After all, the special airs during Breast Cancer Awareness Month and it is designed to raise not only awareness but money for vanquishing the disease.

Executive producer Steve Disson says the plan is to tape interviews with the performers under more controlled and intimate circumstances than during Wednesday night's taping.

"We know that it's an emotional thing for them," he says, "and we couldn't ask them to do it right after they perform." The segments will be edited into the version of the show telecast on NBC from 3 to 5 p.m. Oct. 25.
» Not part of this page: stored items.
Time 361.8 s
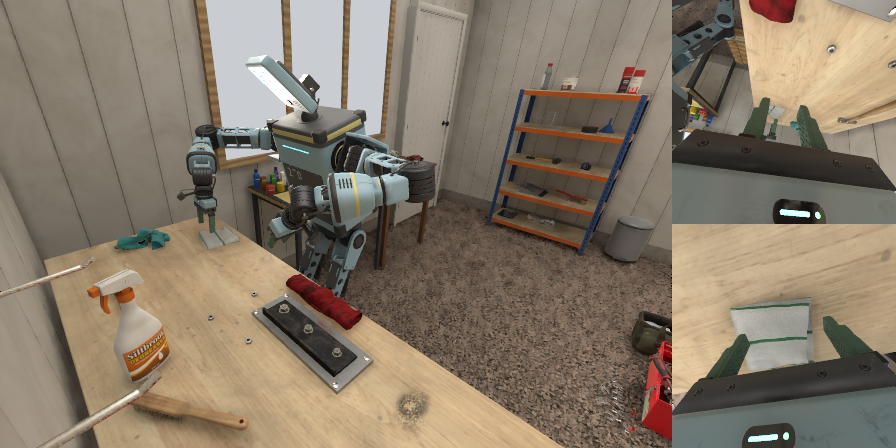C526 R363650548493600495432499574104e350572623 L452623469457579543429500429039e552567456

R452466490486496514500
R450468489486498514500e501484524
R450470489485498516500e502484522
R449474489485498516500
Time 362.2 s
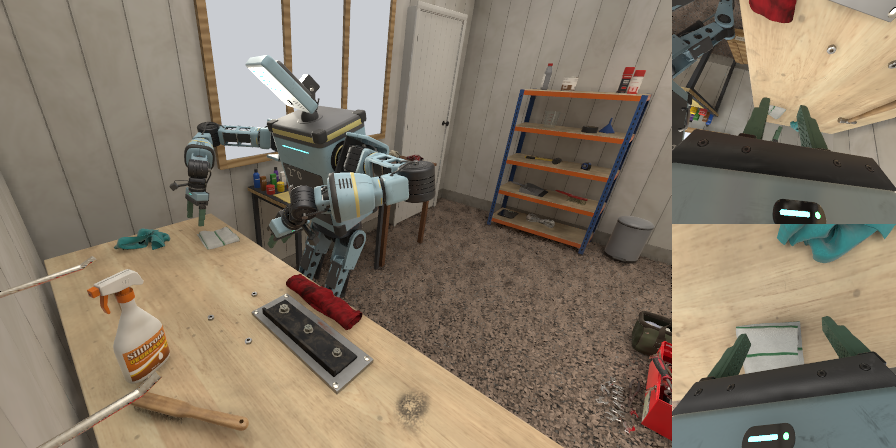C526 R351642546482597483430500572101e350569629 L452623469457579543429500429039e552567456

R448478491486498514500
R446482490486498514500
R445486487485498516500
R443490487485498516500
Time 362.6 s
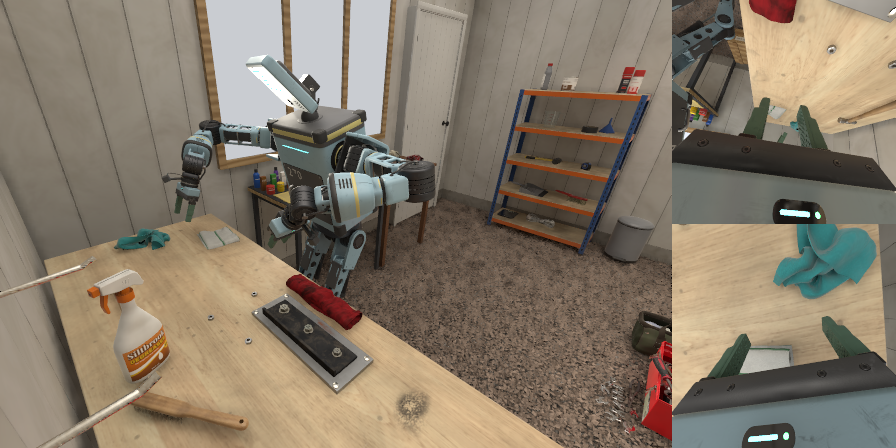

"I don't know," Browning muses. "You don't want to get sappy and play the sad card all night long - I don't think anyone wants that."

On the other hand, this is a deeply personal subject for everyone on board, and Browning knows the emotions will be there on the surface for one and all.

As bad as his experiences with the "C" word have been, he says he knows things could be worse.

"I've done a lot of work with diseases of children, and so when you see children struck with something like that, it just eats you up from the inside. It least it's always been with adults in my life. I can't imagine if one of my children was stricken how I would deal with it."

He pauses.

"So you take the good with the bad, and you savor the good even more.

"Besides, as my father keeps reminding me, how many people end their work day to the sound of people clapping?"

Dad's view: "How great it is that?"

Son's view: Pretty darned great indeed.


At a glance

What: Skating for Life Benefiting Susan G. Komen for the Cure

When: 7:30 p.m. Wednesday

Where: U.S. Cellular Coliseum, 101 S. Madison St., Bloomington

Tickets: $30 to $105

Box office number: (866) 891-9992


More about the event

The host

• Peggy Fleming, Olympic gold medalist: survivor

The singer

• Sara Evans, country singer: aunt a survivor

The skaters

• Jeffrey Buttle, Olympic Bronze Medalist, three-time Canadian Champion: breast cancer runs in family, great aunt died

• Sasha Cohen, U.S. National Champion and Olympic silver medalist: grandmother a survivor

• Emily Hughes, U.S. National silver medalist: mother a survivor

• Rudy Galindo, U.S. National Champion: 103-year-old great aunt a survivor

• Jennifer Robinson, 6-time Canadian National Champion: one grandmother a survivor, one grandmother died

• Steven Cousins, 8-time British National Champion: aunt died

• Silvia Fontana: Italian National Champion: mother a survivor

• Rene Inoue & John Baldwin: 2-time U.S. National Champions: John's mother a survivor, Rene a survivor (of lung cancer)


Editor's note

In a last-minute development on the "Skating for Life" front, champion skater Kurt Browning - the subject of today's GO! cover story - has been forced to bow out of the show because of the worsening condition of his father, described in the accompanying interview. His replacement is Olympic Bronze Medalist Jeffrey Buttle.